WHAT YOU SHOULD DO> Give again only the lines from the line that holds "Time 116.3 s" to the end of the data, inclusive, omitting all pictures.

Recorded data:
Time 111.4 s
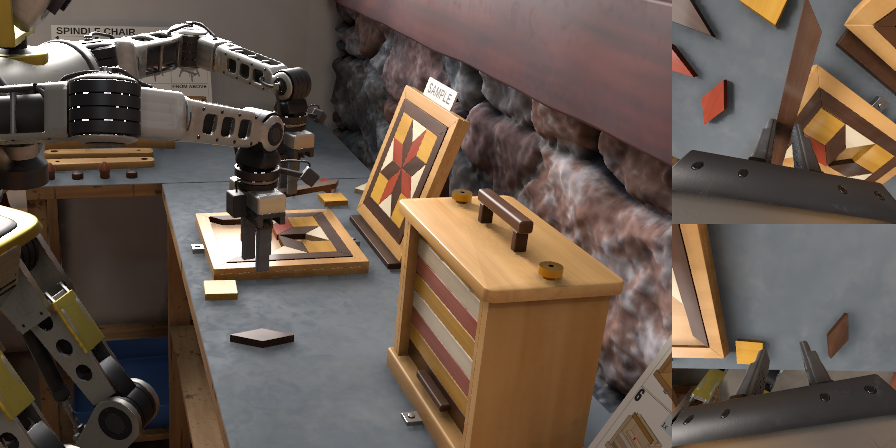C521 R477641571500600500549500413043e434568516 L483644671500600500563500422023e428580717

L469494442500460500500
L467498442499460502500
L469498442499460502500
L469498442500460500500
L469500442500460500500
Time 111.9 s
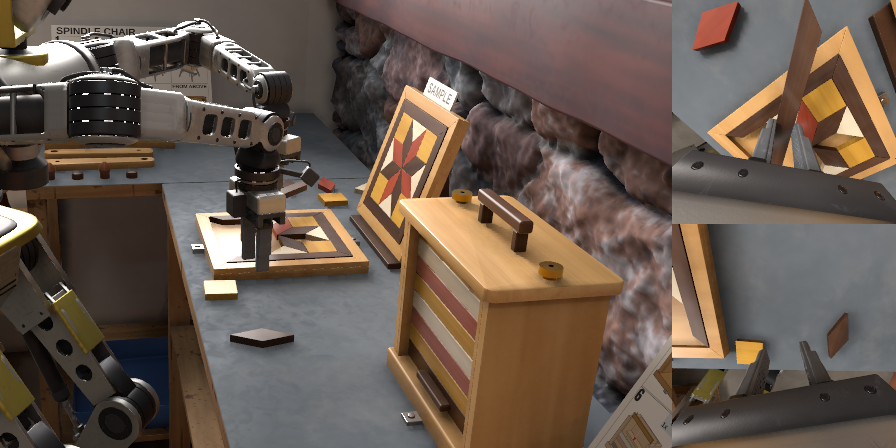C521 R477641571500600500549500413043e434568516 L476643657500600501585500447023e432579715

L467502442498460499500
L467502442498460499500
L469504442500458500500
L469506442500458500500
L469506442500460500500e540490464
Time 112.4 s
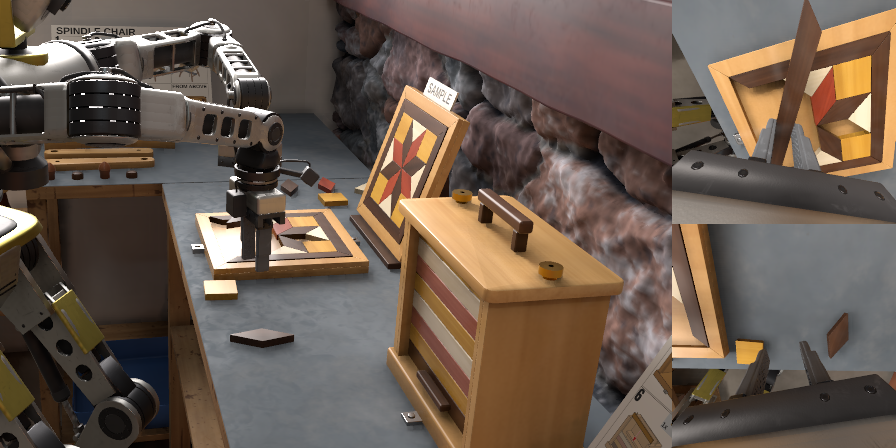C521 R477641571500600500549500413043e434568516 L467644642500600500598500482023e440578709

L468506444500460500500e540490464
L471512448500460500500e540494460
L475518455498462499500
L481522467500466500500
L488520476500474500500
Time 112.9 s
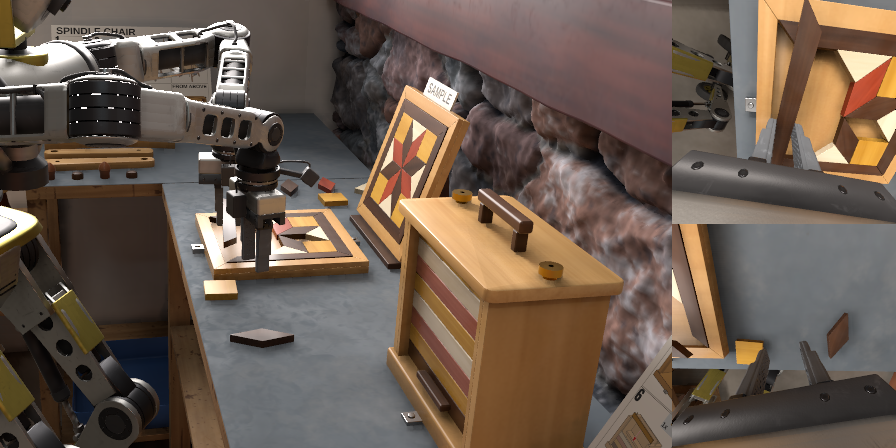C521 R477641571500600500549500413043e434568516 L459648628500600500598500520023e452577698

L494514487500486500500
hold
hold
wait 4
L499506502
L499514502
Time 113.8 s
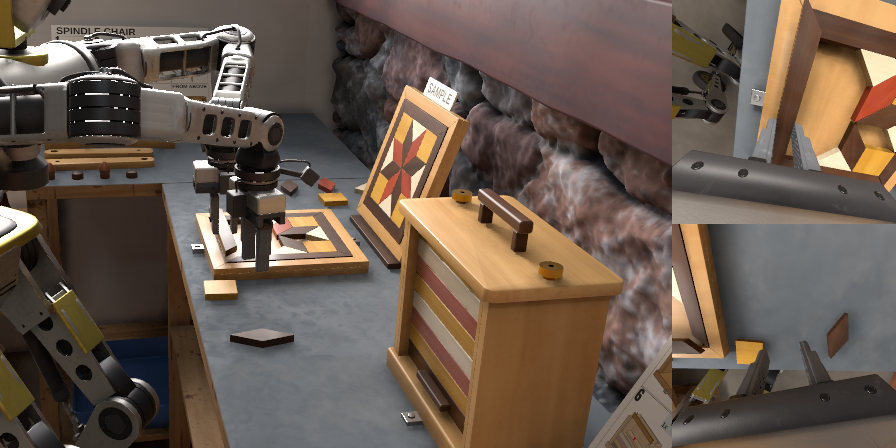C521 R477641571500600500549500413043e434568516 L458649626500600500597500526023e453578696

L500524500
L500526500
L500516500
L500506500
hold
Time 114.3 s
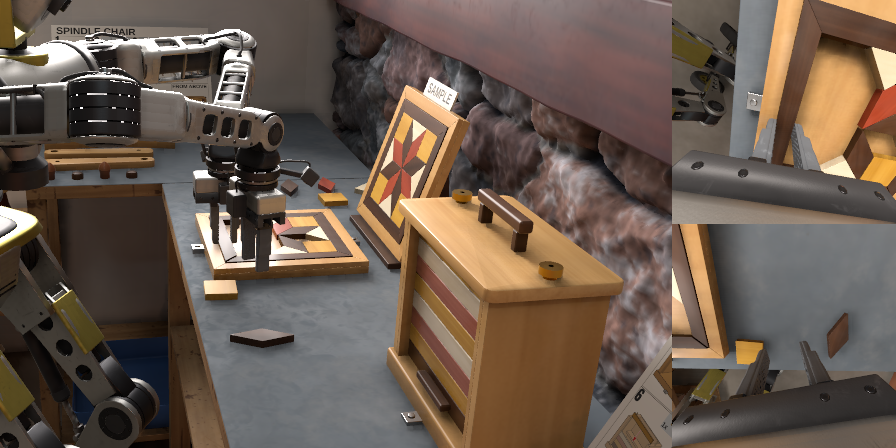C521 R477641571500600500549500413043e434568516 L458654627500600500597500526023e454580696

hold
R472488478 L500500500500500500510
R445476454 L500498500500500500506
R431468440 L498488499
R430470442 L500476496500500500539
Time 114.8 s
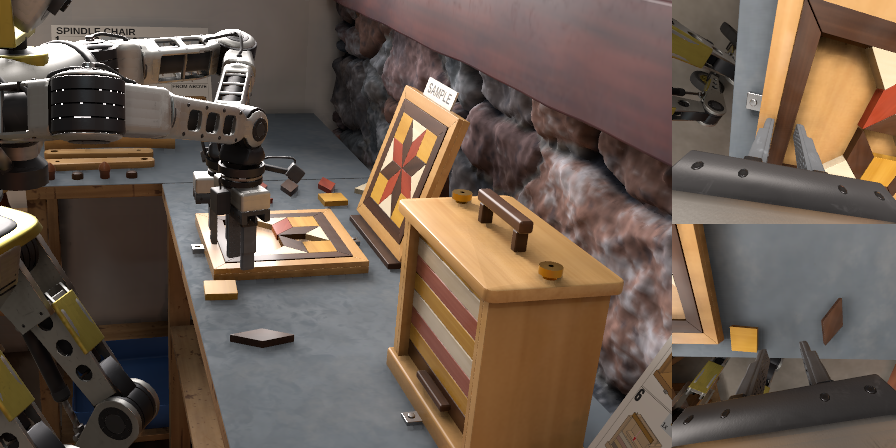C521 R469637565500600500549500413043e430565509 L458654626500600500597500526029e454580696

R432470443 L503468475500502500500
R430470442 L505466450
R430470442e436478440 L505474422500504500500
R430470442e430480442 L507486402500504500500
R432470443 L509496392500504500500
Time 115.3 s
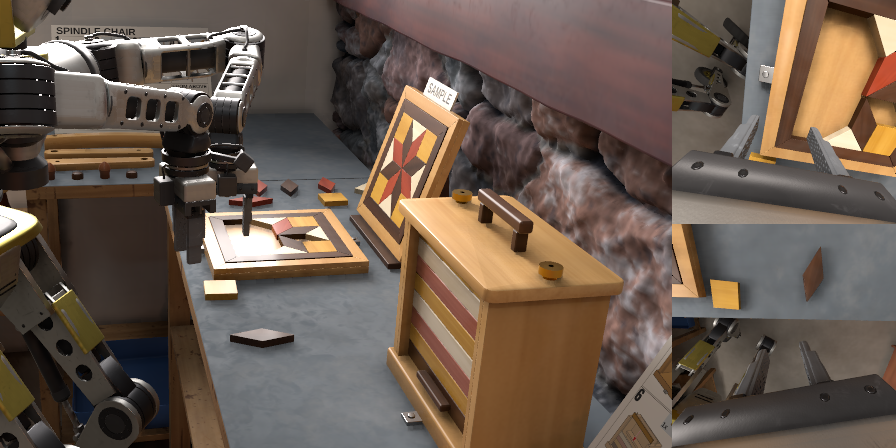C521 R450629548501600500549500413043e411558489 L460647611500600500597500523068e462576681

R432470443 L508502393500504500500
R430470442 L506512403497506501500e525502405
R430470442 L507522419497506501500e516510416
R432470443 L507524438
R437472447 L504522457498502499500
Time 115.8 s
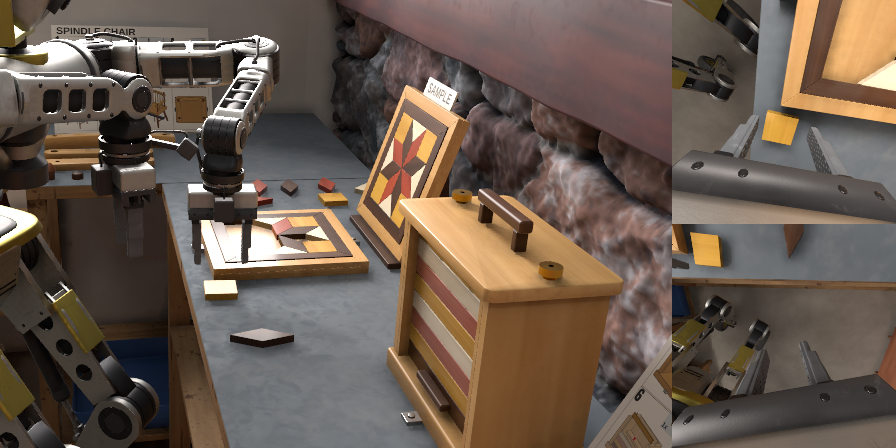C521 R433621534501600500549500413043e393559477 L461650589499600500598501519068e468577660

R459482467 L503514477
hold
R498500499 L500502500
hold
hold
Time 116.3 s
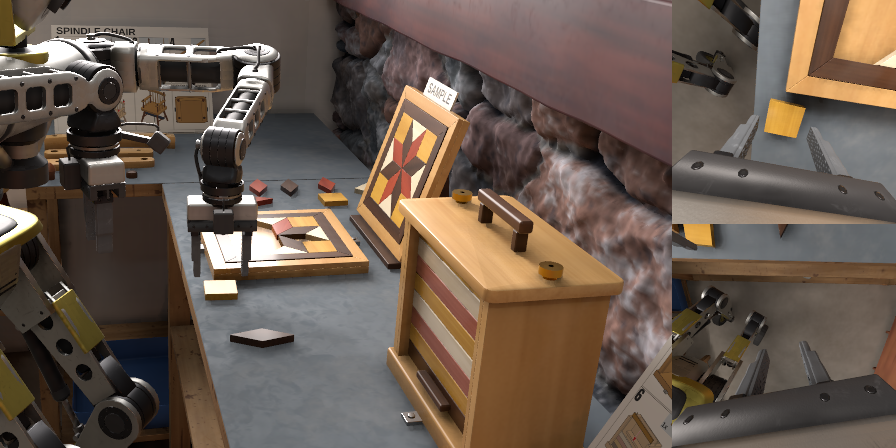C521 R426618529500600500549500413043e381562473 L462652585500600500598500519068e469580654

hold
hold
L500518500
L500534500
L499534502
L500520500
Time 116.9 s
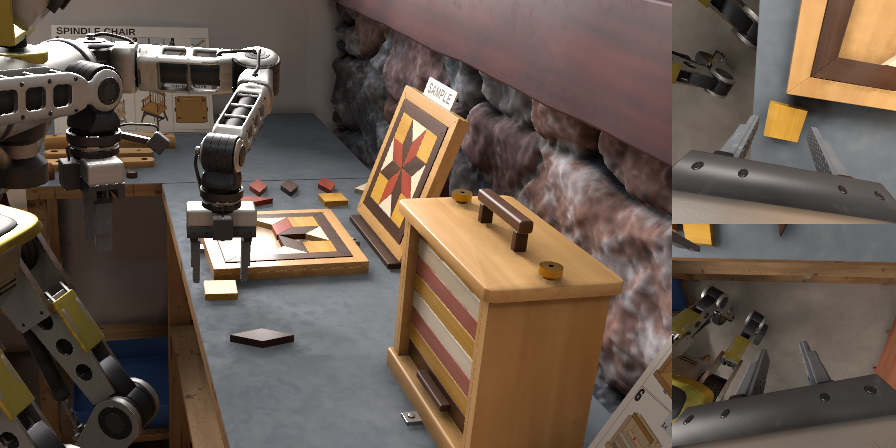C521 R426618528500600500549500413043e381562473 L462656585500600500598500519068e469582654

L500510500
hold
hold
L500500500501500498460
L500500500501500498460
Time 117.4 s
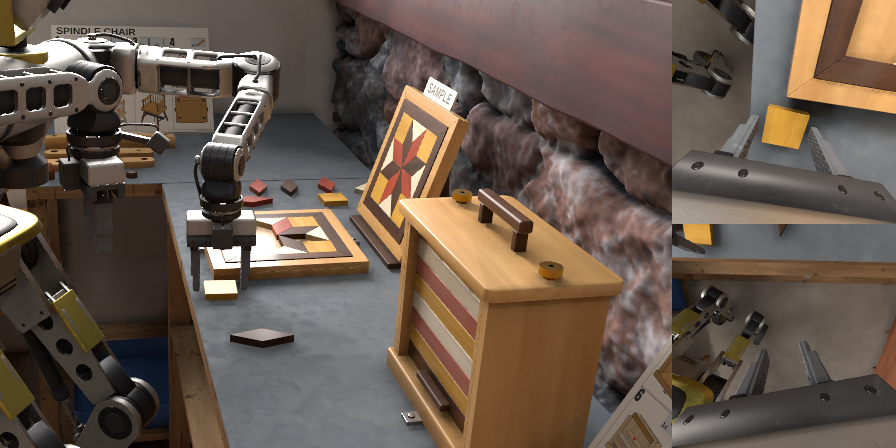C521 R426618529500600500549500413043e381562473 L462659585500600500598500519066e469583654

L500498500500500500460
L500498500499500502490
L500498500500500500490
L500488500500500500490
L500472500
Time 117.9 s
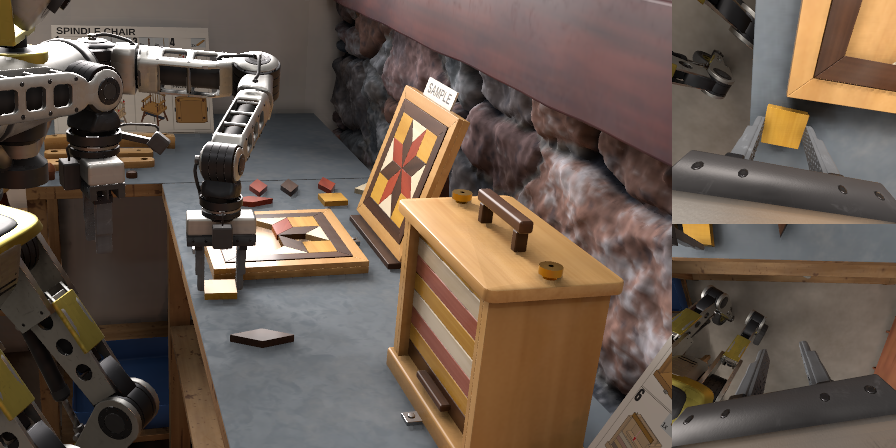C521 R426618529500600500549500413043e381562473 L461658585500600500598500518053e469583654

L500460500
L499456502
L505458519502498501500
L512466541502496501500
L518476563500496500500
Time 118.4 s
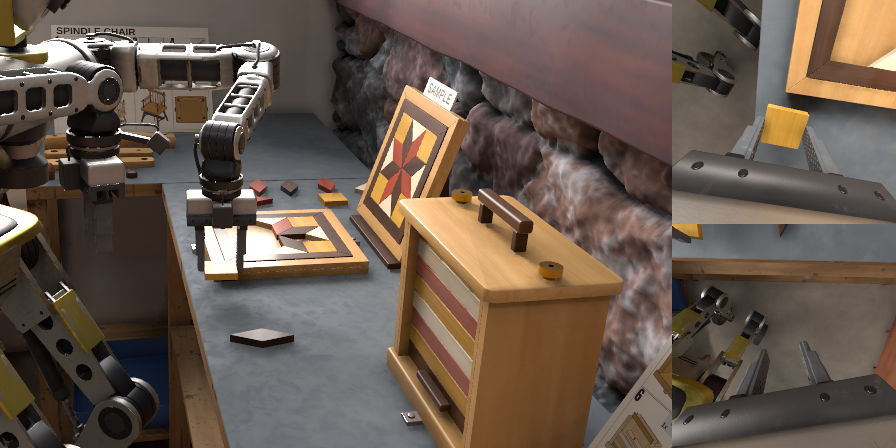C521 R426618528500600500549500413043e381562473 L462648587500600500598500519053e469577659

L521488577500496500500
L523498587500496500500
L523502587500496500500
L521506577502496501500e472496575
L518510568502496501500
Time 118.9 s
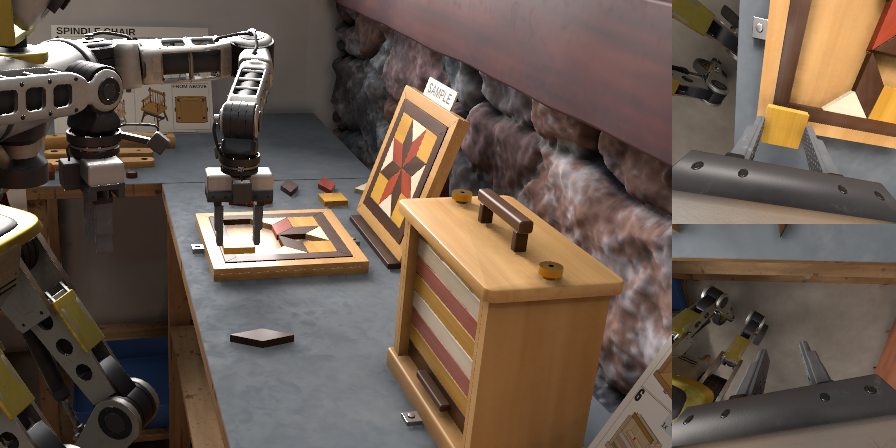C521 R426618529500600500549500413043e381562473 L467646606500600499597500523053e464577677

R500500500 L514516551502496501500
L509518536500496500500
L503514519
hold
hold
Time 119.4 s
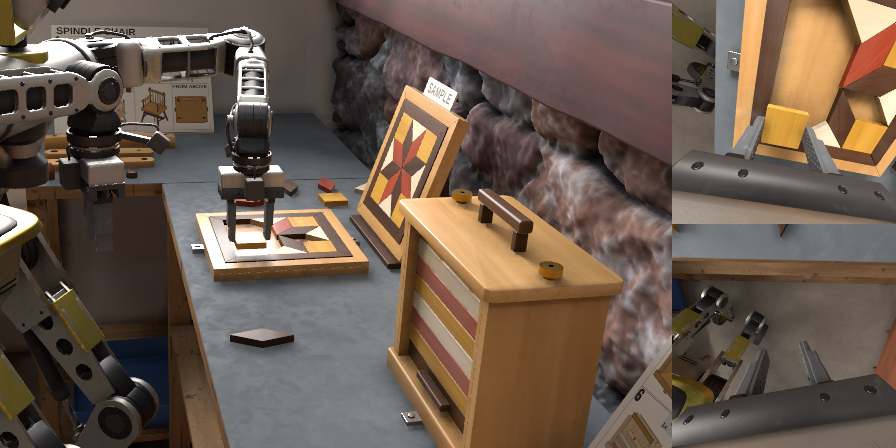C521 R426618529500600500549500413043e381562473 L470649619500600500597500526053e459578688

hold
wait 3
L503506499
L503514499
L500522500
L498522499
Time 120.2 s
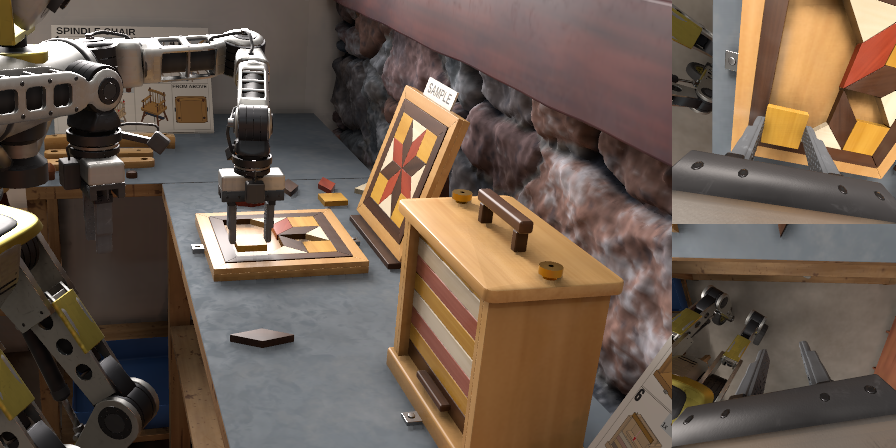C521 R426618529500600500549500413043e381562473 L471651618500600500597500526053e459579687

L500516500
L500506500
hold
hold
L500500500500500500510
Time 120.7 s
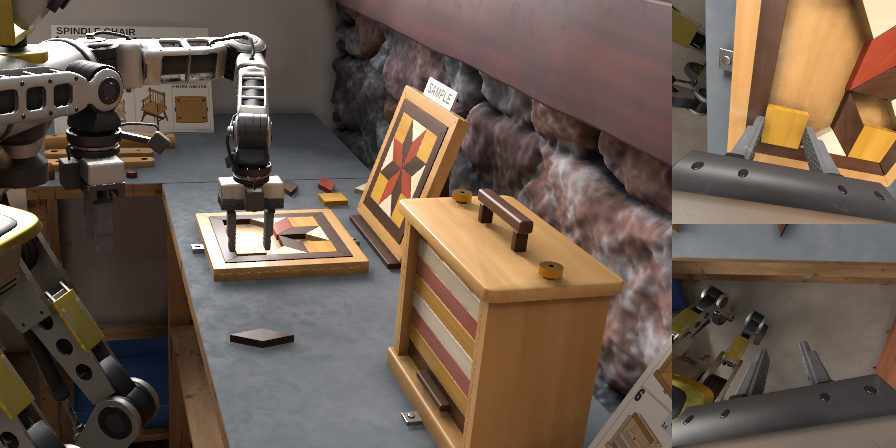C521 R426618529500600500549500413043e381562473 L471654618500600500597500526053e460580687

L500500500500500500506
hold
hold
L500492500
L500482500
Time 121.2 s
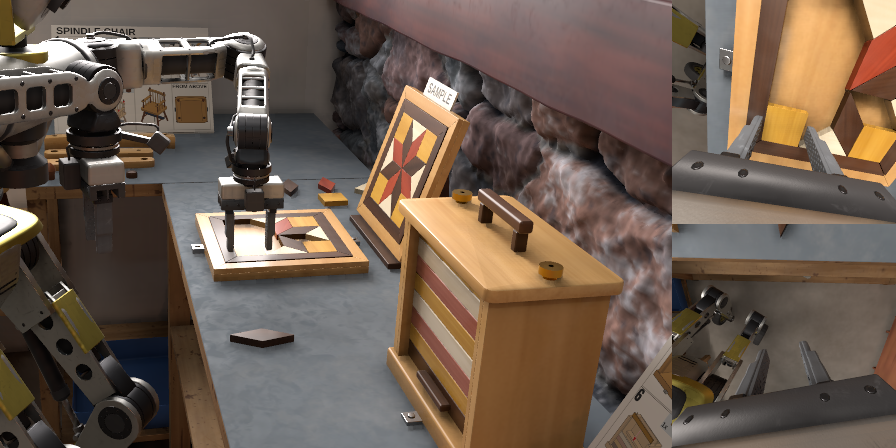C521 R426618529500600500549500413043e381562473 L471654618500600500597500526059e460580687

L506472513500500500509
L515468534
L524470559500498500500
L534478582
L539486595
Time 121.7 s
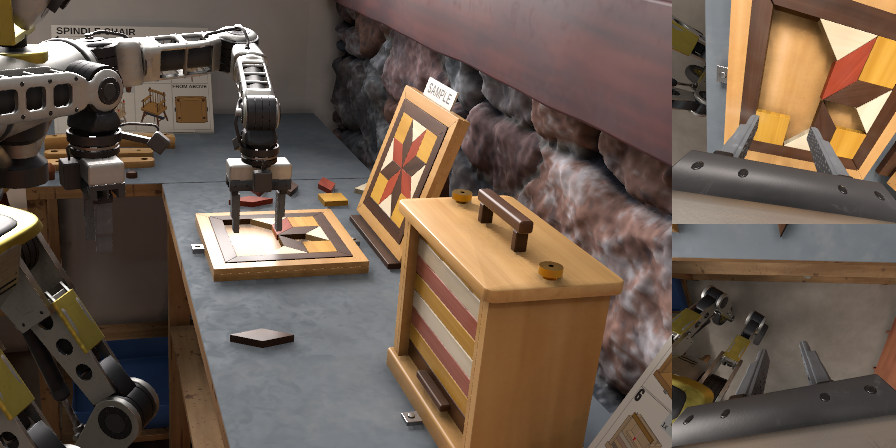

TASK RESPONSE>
Time 116.3 s
C521 R426618529500600500549500413043e381562473 L462652585500600500598500519068e469580654

hold
hold
L500518500
L500534500
L499534502
L500520500
Time 116.9 s
C521 R426618528500600500549500413043e381562473 L462656585500600500598500519068e469582654

L500510500
hold
hold
L500500500501500498460
L500500500501500498460
Time 117.4 s
C521 R426618529500600500549500413043e381562473 L462659585500600500598500519066e469583654

L500498500500500500460
L500498500499500502490
L500498500500500500490
L500488500500500500490
L500472500
Time 117.9 s
C521 R426618529500600500549500413043e381562473 L461658585500600500598500518053e469583654

L500460500
L499456502
L505458519502498501500
L512466541502496501500
L518476563500496500500
Time 118.4 s
C521 R426618528500600500549500413043e381562473 L462648587500600500598500519053e469577659

L521488577500496500500
L523498587500496500500
L523502587500496500500
L521506577502496501500e472496575
L518510568502496501500
Time 118.9 s
C521 R426618529500600500549500413043e381562473 L467646606500600499597500523053e464577677

R500500500 L514516551502496501500
L509518536500496500500
L503514519
hold
hold
Time 119.4 s
C521 R426618529500600500549500413043e381562473 L470649619500600500597500526053e459578688

hold
wait 3
L503506499
L503514499
L500522500
L498522499
Time 120.2 s
C521 R426618529500600500549500413043e381562473 L471651618500600500597500526053e459579687

L500516500
L500506500
hold
hold
L500500500500500500510
Time 120.7 s
C521 R426618529500600500549500413043e381562473 L471654618500600500597500526053e460580687

L500500500500500500506
hold
hold
L500492500
L500482500
Time 121.2 s
C521 R426618529500600500549500413043e381562473 L471654618500600500597500526059e460580687

L506472513500500500509
L515468534
L524470559500498500500
L534478582
L539486595
Time 121.7 s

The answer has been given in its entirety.